According to the Centers for Disease Control (CDC), one in every three adults in the United States have hypertension (high blood pressure), but only about 50% of those with hypertension have it under control.
A study published April 2012 in the American Journal of Clinical Nutrition found folic acid intake to impact the development of hypertension.
Study participants included 4400 individuals between the ages of 18 – 30 years-old without high blood pressure. Over the following twenty years participant blood pressure was evaluated six times. Participants also completed three dietary history questionnaires. One questionnaire was completed at the start of the study, a second during the study, and the third and final dietary questionnaire at the study conclusion (20 years).

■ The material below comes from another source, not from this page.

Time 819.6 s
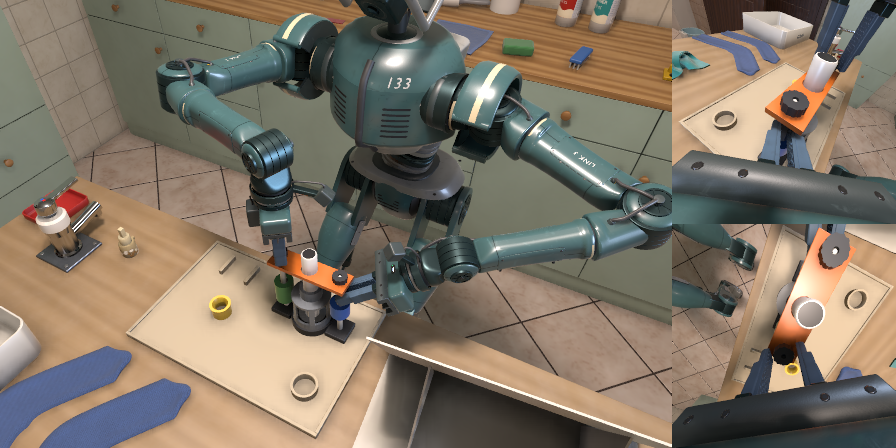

During the 20 year period, 989 individuals developed hypertension. Individuals consuming diets with the highest folate levels were 52% less likely to develop high blood pressure compared to those with the lowest folic acid intake.
Serum folate measurements during the study confirmed the correlation between folic acid and high blood pressure development.
Some food sources of folate include:
Beans (kidney, lima, mung, navy, garbanzo)
Black eyed peas
A folate deficiency can be cause by numerous factors, such as alcohol, birth control pills, corticosteroids, non-steroidal anti-inflammatory drugs, and hydrochlorothiazide. Some folate deficiency symptoms may include birth defects, depression, increased risk of infection, drowsiness, graying hair, insomnia, irritability, and slow or weakened pulse.
It’s currently recommended to consume up to 400 micrograms of folate daily. Folate is a B vitamin, which means it is water soluble and leaves the body quickly. Therefore, your diet needs to include sources of folate throughout the day. High doses of folate should only be used under a physician’s care.